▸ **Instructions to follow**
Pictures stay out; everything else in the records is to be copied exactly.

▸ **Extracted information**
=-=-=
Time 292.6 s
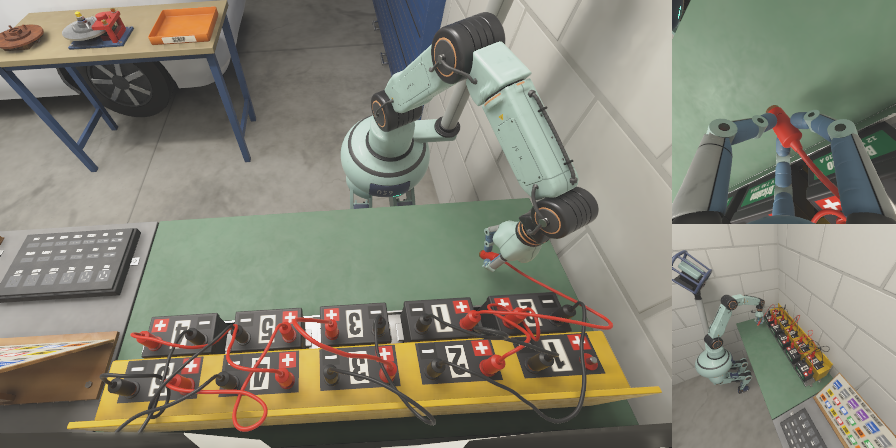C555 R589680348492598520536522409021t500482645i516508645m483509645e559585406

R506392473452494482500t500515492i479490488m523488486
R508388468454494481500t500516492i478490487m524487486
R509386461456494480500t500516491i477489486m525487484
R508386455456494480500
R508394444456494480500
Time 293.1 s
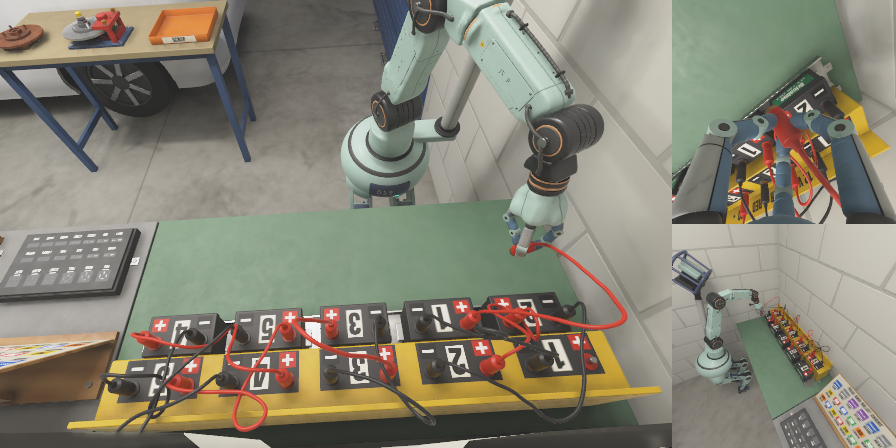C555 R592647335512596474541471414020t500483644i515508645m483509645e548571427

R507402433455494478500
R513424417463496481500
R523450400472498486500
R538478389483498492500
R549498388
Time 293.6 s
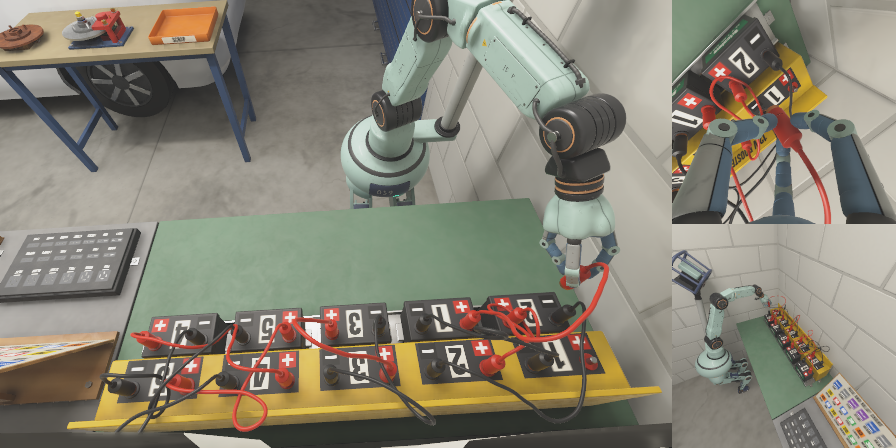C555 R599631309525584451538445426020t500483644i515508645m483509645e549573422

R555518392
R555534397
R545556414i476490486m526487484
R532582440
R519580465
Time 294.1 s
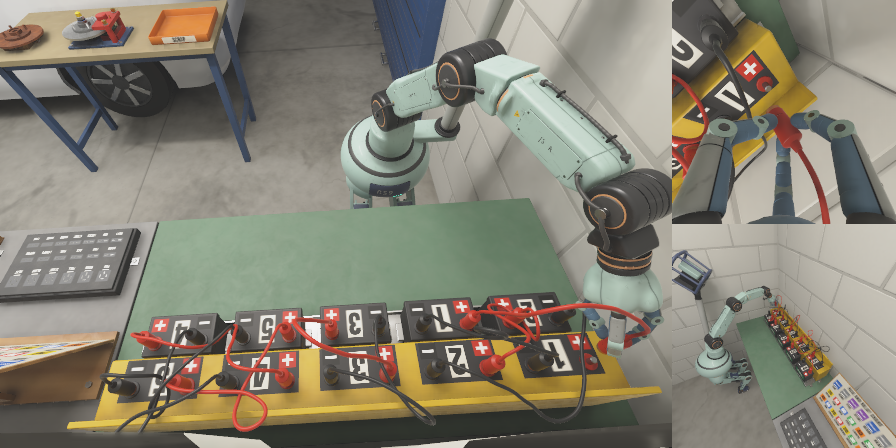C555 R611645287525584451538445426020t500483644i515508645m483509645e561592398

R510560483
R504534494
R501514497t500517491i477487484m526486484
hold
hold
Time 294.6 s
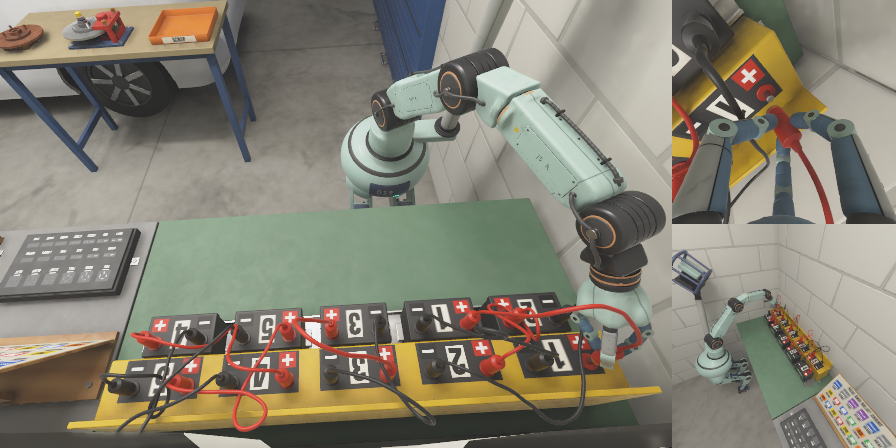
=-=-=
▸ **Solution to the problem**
Time 292.6 s
C555 R589680348492598520536522409021t500482645i516508645m483509645e559585406

R506392473452494482500t500515492i479490488m523488486
R508388468454494481500t500516492i478490487m524487486
R509386461456494480500t500516491i477489486m525487484
R508386455456494480500
R508394444456494480500
Time 293.1 s
C555 R592647335512596474541471414020t500483644i515508645m483509645e548571427

R507402433455494478500
R513424417463496481500
R523450400472498486500
R538478389483498492500
R549498388
Time 293.6 s
C555 R599631309525584451538445426020t500483644i515508645m483509645e549573422

R555518392
R555534397
R545556414i476490486m526487484
R532582440
R519580465
Time 294.1 s
C555 R611645287525584451538445426020t500483644i515508645m483509645e561592398

R510560483
R504534494
R501514497t500517491i477487484m526486484
hold
hold
Time 294.6 s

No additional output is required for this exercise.